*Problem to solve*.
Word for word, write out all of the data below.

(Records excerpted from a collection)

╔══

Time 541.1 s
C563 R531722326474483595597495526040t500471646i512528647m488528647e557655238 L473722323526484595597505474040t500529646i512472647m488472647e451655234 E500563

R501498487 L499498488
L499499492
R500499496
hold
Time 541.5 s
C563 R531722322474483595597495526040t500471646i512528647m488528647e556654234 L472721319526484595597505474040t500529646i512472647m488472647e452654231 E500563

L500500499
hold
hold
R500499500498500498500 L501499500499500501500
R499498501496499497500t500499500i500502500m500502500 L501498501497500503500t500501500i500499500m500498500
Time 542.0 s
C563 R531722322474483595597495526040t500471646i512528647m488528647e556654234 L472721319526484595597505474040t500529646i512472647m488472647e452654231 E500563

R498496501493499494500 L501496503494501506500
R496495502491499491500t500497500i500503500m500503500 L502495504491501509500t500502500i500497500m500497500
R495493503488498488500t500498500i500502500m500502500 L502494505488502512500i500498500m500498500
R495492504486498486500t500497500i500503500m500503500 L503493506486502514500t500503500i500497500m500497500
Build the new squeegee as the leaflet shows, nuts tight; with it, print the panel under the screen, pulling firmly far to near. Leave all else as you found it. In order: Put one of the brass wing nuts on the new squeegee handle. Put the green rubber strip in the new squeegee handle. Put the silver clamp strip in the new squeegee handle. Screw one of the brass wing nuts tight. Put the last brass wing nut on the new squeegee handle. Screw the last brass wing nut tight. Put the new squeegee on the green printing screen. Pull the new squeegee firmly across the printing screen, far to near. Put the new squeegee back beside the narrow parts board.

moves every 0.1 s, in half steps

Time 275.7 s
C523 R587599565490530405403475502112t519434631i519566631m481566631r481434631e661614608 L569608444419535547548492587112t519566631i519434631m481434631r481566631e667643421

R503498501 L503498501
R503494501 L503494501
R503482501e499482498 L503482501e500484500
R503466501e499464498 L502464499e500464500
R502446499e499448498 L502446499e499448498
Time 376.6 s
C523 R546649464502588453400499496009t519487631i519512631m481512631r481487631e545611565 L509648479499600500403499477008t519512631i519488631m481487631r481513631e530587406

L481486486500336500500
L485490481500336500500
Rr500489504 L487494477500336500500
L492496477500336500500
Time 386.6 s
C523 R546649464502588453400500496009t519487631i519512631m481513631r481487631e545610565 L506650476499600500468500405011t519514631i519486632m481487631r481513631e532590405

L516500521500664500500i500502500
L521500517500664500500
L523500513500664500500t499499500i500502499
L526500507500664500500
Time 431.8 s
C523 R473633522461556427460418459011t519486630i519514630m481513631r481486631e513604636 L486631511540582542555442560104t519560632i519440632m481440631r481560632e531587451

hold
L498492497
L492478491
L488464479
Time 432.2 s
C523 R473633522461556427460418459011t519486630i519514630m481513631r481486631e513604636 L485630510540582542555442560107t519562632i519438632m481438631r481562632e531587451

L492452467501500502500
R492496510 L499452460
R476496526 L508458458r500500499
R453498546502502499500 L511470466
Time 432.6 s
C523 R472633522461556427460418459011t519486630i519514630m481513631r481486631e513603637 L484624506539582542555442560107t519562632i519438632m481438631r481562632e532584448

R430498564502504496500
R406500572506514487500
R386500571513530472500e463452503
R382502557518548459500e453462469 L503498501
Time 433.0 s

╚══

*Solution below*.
Time 541.1 s
C563 R531722326474483595597495526040t500471646i512528647m488528647e557655238 L473722323526484595597505474040t500529646i512472647m488472647e451655234 E500563

R501498487 L499498488
L499499492
R500499496
hold
Time 541.5 s
C563 R531722322474483595597495526040t500471646i512528647m488528647e556654234 L472721319526484595597505474040t500529646i512472647m488472647e452654231 E500563

L500500499
hold
hold
R500499500498500498500 L501499500499500501500
R499498501496499497500t500499500i500502500m500502500 L501498501497500503500t500501500i500499500m500498500
Time 542.0 s
C563 R531722322474483595597495526040t500471646i512528647m488528647e556654234 L472721319526484595597505474040t500529646i512472647m488472647e452654231 E500563

R498496501493499494500 L501496503494501506500
R496495502491499491500t500497500i500503500m500503500 L502495504491501509500t500502500i500497500m500497500
R495493503488498488500t500498500i500502500m500502500 L502494505488502512500i500498500m500498500
R495492504486498486500t500497500i500503500m500503500 L503493506486502514500t500503500i500497500m500497500
Build the new squeegee as the leaflet shows, nuts tight; with it, print the panel under the screen, pulling firmly far to near. Leave all else as you found it. In order: Put one of the brass wing nuts on the new squeegee handle. Put the green rubber strip in the new squeegee handle. Put the silver clamp strip in the new squeegee handle. Screw one of the brass wing nuts tight. Put the last brass wing nut on the new squeegee handle. Screw the last brass wing nut tight. Put the new squeegee on the green printing screen. Pull the new squeegee firmly across the printing screen, far to near. Put the new squeegee back beside the narrow parts board.

moves every 0.1 s, in half steps

Time 275.7 s
C523 R587599565490530405403475502112t519434631i519566631m481566631r481434631e661614608 L569608444419535547548492587112t519566631i519434631m481434631r481566631e667643421

R503498501 L503498501
R503494501 L503494501
R503482501e499482498 L503482501e500484500
R503466501e499464498 L502464499e500464500
R502446499e499448498 L502446499e499448498
Time 376.6 s
C523 R546649464502588453400499496009t519487631i519512631m481512631r481487631e545611565 L509648479499600500403499477008t519512631i519488631m481487631r481513631e530587406

L481486486500336500500
L485490481500336500500
Rr500489504 L487494477500336500500
L492496477500336500500
Time 386.6 s
C523 R546649464502588453400500496009t519487631i519512631m481513631r481487631e545610565 L506650476499600500468500405011t519514631i519486632m481487631r481513631e532590405

L516500521500664500500i500502500
L521500517500664500500
L523500513500664500500t499499500i500502499
L526500507500664500500
Time 431.8 s
C523 R473633522461556427460418459011t519486630i519514630m481513631r481486631e513604636 L486631511540582542555442560104t519560632i519440632m481440631r481560632e531587451

hold
L498492497
L492478491
L488464479
Time 432.2 s
C523 R473633522461556427460418459011t519486630i519514630m481513631r481486631e513604636 L485630510540582542555442560107t519562632i519438632m481438631r481562632e531587451

L492452467501500502500
R492496510 L499452460
R476496526 L508458458r500500499
R453498546502502499500 L511470466
Time 432.6 s
C523 R472633522461556427460418459011t519486630i519514630m481513631r481486631e513603637 L484624506539582542555442560107t519562632i519438632m481438631r481562632e532584448

R430498564502504496500
R406500572506514487500
R386500571513530472500e463452503
R382502557518548459500e453462469 L503498501
Time 433.0 s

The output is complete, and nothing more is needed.